Busting Bottlenecks
Retailers improve customer relationships based on the nuggets of information found in each transaction. This data often traverses multiple divisions of the organization – many of which are supported by disparate databases. For Schnuck Markets, a database management system that monitors transactions also supports business analysis and ensures optimal applications performance.
Database applications have steadily expanded and improved as computing systems have evolved, helping keep retailers abreast of the relationship between consumer data and applications’ end-user performance.
Due to this expansion of database applications and retailers’ multi-channel operations, corporate databases have evolved into treasure chests of transaction and customer information pertaining to staying on top of daily consumer trends and seasonal business cycles.
There is a downside, however: Retail chains continue to struggle with exactly where this data resides and how to access it in an efficient manner. Some organizations operate siloed applications and data storage, a configuration that can be costly to support and from which extracting data can be difficult.
St.
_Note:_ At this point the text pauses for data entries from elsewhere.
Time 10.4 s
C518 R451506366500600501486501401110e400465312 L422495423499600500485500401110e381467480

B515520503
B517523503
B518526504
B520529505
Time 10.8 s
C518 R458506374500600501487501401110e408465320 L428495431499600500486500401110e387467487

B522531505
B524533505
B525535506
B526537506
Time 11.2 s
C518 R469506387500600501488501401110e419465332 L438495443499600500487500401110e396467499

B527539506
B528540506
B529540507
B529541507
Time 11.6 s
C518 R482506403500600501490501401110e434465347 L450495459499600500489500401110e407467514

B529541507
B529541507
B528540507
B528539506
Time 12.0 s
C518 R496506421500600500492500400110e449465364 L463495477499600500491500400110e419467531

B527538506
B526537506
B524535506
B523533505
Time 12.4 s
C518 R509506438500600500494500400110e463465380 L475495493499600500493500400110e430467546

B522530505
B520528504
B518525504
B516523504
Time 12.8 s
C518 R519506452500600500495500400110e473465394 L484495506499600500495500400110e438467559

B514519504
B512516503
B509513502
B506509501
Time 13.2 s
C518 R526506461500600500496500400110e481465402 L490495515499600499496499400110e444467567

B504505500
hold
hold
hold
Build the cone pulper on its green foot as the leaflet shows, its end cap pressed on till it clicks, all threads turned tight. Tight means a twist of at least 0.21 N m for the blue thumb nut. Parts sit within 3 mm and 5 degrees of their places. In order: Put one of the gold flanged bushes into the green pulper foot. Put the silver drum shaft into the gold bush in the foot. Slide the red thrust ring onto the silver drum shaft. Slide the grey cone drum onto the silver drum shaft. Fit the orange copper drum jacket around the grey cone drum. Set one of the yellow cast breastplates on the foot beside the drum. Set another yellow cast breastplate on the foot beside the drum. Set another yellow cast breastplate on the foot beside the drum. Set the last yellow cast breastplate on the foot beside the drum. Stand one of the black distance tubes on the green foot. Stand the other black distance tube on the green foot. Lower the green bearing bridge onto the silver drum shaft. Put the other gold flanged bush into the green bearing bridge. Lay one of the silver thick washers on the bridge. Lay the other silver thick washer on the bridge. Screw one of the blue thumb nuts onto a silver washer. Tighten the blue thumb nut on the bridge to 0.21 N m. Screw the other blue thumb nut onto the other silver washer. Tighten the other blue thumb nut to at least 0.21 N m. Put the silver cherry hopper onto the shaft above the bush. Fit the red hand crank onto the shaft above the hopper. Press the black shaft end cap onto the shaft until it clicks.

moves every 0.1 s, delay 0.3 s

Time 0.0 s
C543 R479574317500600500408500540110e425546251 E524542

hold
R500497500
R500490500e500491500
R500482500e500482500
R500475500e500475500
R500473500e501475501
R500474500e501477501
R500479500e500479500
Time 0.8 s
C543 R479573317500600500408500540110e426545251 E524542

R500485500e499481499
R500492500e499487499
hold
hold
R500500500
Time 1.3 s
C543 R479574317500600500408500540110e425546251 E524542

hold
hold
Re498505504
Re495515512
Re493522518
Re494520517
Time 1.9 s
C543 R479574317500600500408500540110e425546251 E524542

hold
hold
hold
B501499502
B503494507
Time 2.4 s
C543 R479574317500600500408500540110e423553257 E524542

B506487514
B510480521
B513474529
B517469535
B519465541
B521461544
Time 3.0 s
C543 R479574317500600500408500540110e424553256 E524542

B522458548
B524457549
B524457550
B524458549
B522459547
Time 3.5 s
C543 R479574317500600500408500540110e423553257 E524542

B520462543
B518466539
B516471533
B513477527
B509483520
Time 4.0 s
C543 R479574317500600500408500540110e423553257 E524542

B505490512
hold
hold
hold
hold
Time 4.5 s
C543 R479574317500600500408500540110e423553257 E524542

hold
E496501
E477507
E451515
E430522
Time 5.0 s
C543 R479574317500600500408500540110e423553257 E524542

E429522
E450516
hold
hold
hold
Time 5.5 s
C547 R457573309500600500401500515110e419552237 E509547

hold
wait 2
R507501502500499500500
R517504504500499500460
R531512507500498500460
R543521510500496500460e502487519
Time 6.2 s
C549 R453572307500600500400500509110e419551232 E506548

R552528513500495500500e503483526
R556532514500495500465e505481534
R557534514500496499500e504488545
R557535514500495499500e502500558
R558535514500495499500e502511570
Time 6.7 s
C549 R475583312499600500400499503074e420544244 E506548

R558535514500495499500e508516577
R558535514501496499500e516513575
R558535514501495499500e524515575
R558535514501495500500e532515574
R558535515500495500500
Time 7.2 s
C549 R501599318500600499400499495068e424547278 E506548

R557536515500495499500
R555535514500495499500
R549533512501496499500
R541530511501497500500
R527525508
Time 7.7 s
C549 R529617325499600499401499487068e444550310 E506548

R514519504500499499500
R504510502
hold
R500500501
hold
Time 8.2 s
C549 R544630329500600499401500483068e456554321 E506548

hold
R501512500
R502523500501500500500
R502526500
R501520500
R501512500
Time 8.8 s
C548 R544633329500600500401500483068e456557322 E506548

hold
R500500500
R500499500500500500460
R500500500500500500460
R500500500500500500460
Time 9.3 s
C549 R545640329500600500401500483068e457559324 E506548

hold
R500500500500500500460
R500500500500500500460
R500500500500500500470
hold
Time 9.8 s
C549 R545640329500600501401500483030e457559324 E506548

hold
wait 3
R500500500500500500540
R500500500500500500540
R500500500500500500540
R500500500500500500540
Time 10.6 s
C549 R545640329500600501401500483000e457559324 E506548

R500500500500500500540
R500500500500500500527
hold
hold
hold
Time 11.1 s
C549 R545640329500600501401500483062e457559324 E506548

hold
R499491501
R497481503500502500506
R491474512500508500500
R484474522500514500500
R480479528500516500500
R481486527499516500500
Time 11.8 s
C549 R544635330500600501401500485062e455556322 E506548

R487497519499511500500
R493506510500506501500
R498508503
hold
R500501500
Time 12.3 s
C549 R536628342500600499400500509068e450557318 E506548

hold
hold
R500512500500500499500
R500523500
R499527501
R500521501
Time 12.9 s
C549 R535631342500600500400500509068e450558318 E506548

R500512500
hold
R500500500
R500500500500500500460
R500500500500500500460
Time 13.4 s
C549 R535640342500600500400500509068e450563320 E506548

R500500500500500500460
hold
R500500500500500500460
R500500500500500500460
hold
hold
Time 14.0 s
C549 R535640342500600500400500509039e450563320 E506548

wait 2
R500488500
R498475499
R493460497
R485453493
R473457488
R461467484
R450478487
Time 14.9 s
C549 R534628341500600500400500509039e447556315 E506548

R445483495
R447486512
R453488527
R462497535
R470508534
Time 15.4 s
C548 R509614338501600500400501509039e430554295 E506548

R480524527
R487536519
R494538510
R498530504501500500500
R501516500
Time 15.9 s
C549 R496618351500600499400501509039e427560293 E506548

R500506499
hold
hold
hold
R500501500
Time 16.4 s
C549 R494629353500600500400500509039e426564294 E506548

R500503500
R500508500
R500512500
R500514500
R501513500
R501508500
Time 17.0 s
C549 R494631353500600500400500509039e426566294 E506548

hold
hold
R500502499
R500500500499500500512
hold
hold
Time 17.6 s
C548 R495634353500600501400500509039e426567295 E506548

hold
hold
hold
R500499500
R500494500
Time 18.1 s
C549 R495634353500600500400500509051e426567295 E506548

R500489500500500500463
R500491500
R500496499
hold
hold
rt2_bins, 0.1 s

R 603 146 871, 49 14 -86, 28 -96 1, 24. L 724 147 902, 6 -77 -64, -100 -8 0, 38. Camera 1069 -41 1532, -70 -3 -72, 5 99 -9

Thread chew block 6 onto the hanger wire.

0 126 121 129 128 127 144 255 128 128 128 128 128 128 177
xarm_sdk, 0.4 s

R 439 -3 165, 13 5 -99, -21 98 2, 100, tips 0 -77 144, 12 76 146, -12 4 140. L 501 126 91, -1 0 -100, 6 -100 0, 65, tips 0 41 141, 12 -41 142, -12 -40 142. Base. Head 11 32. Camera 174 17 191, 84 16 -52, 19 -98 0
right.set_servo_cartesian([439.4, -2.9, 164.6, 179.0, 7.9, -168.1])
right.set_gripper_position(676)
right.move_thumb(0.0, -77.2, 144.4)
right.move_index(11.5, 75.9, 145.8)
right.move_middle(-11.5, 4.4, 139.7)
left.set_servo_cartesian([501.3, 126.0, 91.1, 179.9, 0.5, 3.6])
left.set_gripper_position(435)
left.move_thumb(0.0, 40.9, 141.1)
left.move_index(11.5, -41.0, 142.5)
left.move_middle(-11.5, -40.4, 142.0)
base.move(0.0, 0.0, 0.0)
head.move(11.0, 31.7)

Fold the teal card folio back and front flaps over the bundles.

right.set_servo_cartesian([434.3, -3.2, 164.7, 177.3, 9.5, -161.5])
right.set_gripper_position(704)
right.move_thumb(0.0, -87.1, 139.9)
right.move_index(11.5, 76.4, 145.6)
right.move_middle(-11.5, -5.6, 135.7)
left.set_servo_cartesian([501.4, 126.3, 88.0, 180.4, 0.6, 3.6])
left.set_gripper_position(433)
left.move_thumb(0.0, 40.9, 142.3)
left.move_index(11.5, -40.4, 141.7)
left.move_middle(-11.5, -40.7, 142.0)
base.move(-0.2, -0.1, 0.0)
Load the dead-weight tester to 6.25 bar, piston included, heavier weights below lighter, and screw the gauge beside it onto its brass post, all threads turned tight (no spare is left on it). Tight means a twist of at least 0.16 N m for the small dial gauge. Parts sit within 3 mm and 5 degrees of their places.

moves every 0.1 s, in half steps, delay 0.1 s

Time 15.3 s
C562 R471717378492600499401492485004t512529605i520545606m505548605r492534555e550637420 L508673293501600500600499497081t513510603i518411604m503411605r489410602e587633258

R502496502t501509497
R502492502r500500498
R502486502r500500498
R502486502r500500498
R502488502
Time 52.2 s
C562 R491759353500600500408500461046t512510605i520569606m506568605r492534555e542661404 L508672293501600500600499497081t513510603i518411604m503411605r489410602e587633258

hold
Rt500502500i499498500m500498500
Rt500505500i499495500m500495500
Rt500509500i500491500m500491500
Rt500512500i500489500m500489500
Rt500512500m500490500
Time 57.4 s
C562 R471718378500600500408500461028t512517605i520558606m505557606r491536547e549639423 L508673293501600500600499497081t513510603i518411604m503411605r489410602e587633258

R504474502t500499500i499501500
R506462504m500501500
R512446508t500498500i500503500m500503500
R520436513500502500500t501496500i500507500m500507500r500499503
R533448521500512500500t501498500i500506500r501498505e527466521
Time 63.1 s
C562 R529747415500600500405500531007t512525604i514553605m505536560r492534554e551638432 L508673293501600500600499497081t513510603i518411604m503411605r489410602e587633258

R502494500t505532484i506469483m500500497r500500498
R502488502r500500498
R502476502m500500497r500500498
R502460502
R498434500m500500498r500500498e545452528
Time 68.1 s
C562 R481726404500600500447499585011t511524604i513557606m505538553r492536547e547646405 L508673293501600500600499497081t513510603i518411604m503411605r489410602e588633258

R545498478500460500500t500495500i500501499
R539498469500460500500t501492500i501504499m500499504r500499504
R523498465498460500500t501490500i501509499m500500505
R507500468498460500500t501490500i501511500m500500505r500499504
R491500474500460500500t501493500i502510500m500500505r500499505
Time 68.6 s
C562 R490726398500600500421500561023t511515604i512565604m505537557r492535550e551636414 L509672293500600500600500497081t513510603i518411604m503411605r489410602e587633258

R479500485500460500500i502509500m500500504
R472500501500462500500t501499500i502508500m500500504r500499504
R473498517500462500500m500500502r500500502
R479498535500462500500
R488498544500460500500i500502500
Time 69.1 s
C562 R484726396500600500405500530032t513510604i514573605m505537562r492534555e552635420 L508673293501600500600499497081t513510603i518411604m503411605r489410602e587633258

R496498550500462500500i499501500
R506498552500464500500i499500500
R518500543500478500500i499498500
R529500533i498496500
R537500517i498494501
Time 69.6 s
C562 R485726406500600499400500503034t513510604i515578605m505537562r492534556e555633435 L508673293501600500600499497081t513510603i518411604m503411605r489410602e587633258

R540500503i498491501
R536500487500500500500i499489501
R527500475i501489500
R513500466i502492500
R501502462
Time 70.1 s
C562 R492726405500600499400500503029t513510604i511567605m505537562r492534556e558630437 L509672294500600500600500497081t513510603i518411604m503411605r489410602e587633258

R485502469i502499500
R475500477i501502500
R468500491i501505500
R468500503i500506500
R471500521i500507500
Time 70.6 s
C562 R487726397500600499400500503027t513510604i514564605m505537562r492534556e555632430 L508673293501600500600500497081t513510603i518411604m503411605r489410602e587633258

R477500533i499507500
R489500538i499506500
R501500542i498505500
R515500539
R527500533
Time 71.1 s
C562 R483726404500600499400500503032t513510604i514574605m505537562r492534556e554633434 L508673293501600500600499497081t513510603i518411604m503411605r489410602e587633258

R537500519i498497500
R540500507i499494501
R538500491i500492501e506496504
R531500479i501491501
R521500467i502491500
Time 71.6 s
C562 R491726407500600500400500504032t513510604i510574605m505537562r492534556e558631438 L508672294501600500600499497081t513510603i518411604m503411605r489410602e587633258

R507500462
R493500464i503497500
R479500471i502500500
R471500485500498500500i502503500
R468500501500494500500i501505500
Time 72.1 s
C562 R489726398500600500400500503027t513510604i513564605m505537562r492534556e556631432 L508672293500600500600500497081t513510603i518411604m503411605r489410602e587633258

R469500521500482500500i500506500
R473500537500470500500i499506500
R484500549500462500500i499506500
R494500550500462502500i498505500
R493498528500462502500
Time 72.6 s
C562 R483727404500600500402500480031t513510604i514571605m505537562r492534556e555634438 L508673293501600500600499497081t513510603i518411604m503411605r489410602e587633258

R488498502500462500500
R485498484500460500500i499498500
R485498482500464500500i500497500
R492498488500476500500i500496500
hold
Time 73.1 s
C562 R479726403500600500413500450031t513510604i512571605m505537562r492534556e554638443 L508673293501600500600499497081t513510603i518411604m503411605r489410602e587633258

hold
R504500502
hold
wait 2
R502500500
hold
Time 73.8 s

Louis-based Schnuck Markets relies on its internal data to run regular reports on merchandise forecasts and sales, as well as to analyze results from customer surveys. “These reports could take us hours, even days, to complete, due to performance issues,” says Lisa Hu, the retailer’s database administrator leader.
Rather than reconfigure operations to consolidate data and streamline data flow, it had added solutions that merely improved visibility into siloed data. This caused two issues for Schnucks.
First, it could take as long as four hours to create reports. “We needed a way to identify performance or pinpoint when a bottleneck is occurring,” Hu says. “We had no baseline for application or database performance. We would know performance was declining, but had nothing to compare it to.” Worse, this caused the chain to be reactionary when addressing performance issues of its computing and storage systems.
Schnucks operates a UNIX box that supports multiple databases. It was outfitted with the Oracle Enterprise Manager solution, an application management system that monitors the health and performance of application processes and components, including applications, middleware and databases.
While the solution provides insight into how the company’s systems are operating, a lack of historical data made it difficult to determine the source of performance-related issues.
“It became apparent we needed to find a way to pinpoint problems and pro-actively find resolutions and fix problems,” Hu says.
Overall, what the chain needed was a database and application management solution that could improve the application development process – a foundation that would allow Schnucks to support operations, best serve shoppers and build profits. More specifically, the ideal solution had to provide insight into historical data and previous performance activities and issues.
“We didn’t want to write a lot of code to remediate solutions,” Hu says. “That would be horrible from a cost and labor standpoint. We wanted an out-of-the-box solution that could easily find indexes for poorly-written SQL (structured query language).” Schnucks chose to add a database and application performance management system from Redwood Shores, Calif.-based Precise Software.
Drills down into data
Using Precise’s Transaction Performance Management solution, the grocer is now able to stay abreast of potential technology breakdowns before they occur, as well as understand their business impact. Precise’s TPM tool drills down into data to provide visibility across all application environments and capture performance metrics from all system components.
The solution is being deployed to monitor and detect bottlenecks occurring in the company’s Oracle databases. By managing its technology’s performance, Schnucks can now correlate end-user performance problems to specific databases.
The TPM solution monitors transactions from their origination (whether at store-level POS or online) through every application tier through which the data passes. It breaks down where the data spends the most time, and how that time compares with the highest recorded performance level within each application.
The software then analyzes information and serves up reports in graphs and pictures, giving users insight into potential problems. The format also allows users to drill down into data and understand the root cause of bottlenecks.
24-hour reporting
On a daily basis, Hu logs into the application through a web-based portal and receives a first-hand view of all transactions that ran through each database over the previous 24 hours. “I focus on the highest user times, sort by environment — in this case, Oracle databases — and look at time transactions spent on this particular SQL,” she says. “If the average is two hours, then I look at higher anomalies.”
Hu then drills down to see what might be causing the blockage. Once a problem is revealed, she is able to share the performance report with Schnucks’ IT team, “before performance really turns sour.”
The solution allows the chain to set alerts to monitor specific trends, as well as any applications or servers that are on the verge of violating preset thresholds. This affords the chain ample time to resolve the issue or ramp up memory before the system crashes.
TPM has allowed Schnucks to slash the many hours it spent creating reports to a mere 10 minutes, a factor in helping the retailer save labor among its taxed DBAs.
While Schnuck Markets is currently using the solution to monitor SQL for customer surveys and all customer transactions entering through POS and customer web interfaces, it hopes to expand the solution to manage data back-up and audits.